As air raids against the cities of the Japanese homeland intensified, Trutta manned a lifeguard station south of Kyushu, made patrols just off Bungo Suido, and conducted visual and photo reconnaissance of Tori Shima, approaching to within about one mile (1.6 km) of the island. On 21 June, she departed Bungo Suido to join a coordinated attack group (wolfpack) "Street's Sweepers" patrolling the Yellow and East China Seas. She conducted patrols west of Tsushima Strait and then fired a few diversionary rounds of five-inch (127 mm) fire on Hiradoshima before moving west to take up patrol along the southwest coast of Korea. On 1 July, her persistence paid off when, after pursuing a sailing vessel, she discovered a fleet of schooners. Working quickly to take advantage of surprise and to prevent the ships from fleeing to nearby shallow water, Trutta sank seven of the three- and four-masted schooners in a four-hour action. Crew members boarded and searched two of the vessels and put the schooner crews in lifeboats before destroying the ships.

On 6 July, while patrolling the southern approaches to Daito Wan, she came upon a tug towing three schooners, quickly dispatched the tug and two of its tows with five-inch (127 mm) fire, and left the third in flames. She continued patrolling along the Korean coast until the afternoon of 12 July when she departed the area and set her course for the Marianas.

==End of hostilities==

She arrived at Guam on 18 July, underwent refitting by , and then got underway on 12 August for her third patrol. Before Trutta arrived in her assigned area, she received official word that peace negotiations had obviated continuing her patrol; the submarine set a northeast course. She arrived at Midway on 24 August and two days later headed home via Pearl Harbor and the Panama Canal. After calls at New Orleans and other gulf and east-coast ports, she arrived at New London early in January 1946 and reported to the Sixth Fleet for inactivation. By March 1946, she had been placed out of commission. She remained in the Reserve Fleet until 1951 when she was reactivated at New London. Recommissioned in March 1951, she operated out of that port until 4 May 1952 when she was again decommissioned, this time at Charleston. Following conversion to a "Guppy II A" submarine, she was recommissioned on 2 January 1953 and joined Submarine Squadron 4 at Key West.

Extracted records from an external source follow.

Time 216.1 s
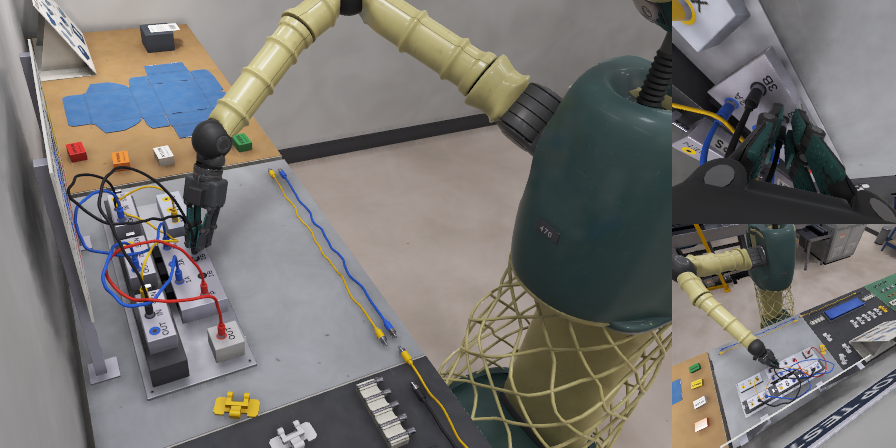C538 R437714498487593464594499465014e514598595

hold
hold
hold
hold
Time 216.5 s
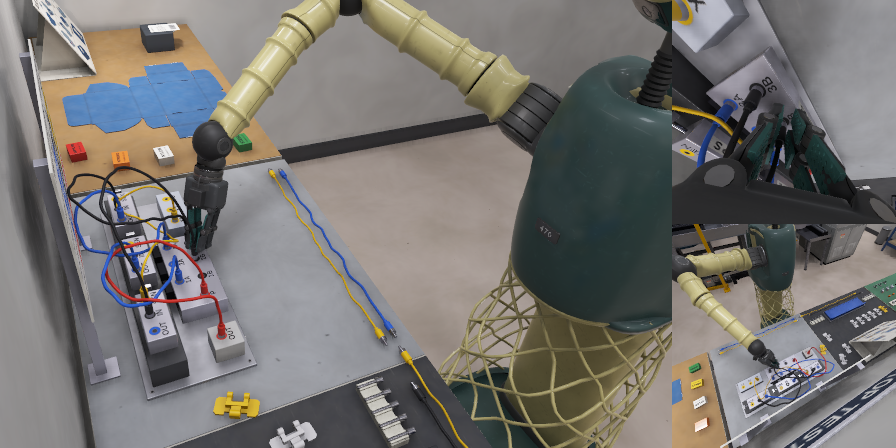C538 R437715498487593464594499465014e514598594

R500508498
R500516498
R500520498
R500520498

==Post World War II U.S. service==

For the next 19 years, she operated out of Key West, plying the Atlantic, the Caribbean, and the Gulf of Mexico. During this period, she also made six deployments to the Mediterranean. She assisted in the evaluation of new weapon systems, including electronic counter-measure equipment; served as an antisubmarine warfare training target; trained naval reserves; and participated in fleet exercises. Shortly after her transfer to Squadron 12 on 1 August 1959, she rescued five Cuban refugees who had been adrift in a rubber boat for two days. Still homeported at Key West, she continued her duties through the 1960s, breaking routine with goodwill visits to American and Mediterranean ports, and earning a number of Battle Efficiency "E's." Moored at Key West in November 1969, she celebrated the 25th anniversary of her first commissioning.

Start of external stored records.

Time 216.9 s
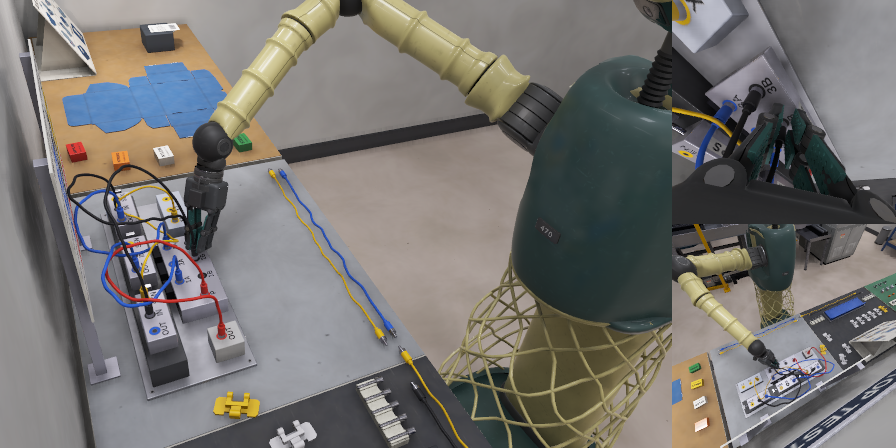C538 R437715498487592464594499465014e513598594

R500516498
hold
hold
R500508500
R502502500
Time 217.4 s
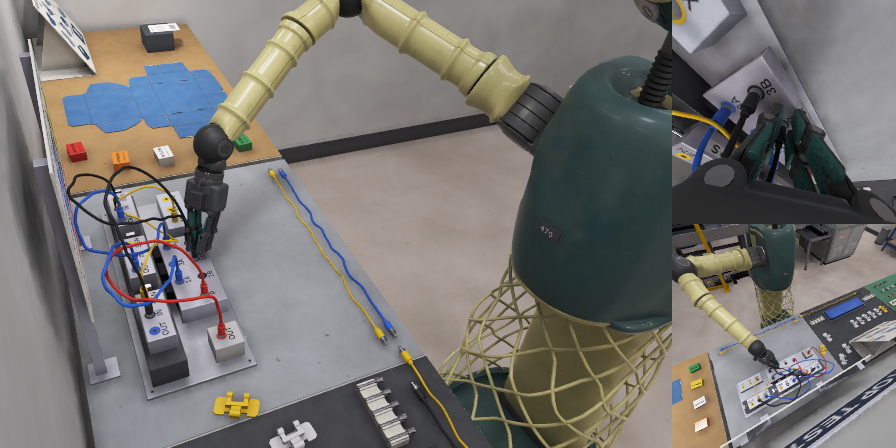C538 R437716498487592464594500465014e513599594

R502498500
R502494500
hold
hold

==Transfer to Turkish Navy==

Her long career with the United States Navy drew to its close in 1972. In June of that year, she trained a turnover crew of the Turkish Navy, and the veteran submarine was decommissioned on 1 July and turned over to the Navy of the Republic of Turkey. She was renamed TCG Cerbe (S 340) (the Turkish name of the island of Djerba, in reference to the 1560 Battle of Djerba). Trutta was struck from the Naval Vessel Register on that same day.

The Turkish Navy decommissioned Cerbe on 23 July 1999 at the Gölcük Navy Yard. Today, her sail is preserved as a memorial to Turkish submariners.

Trutta received two battle stars for World War II service.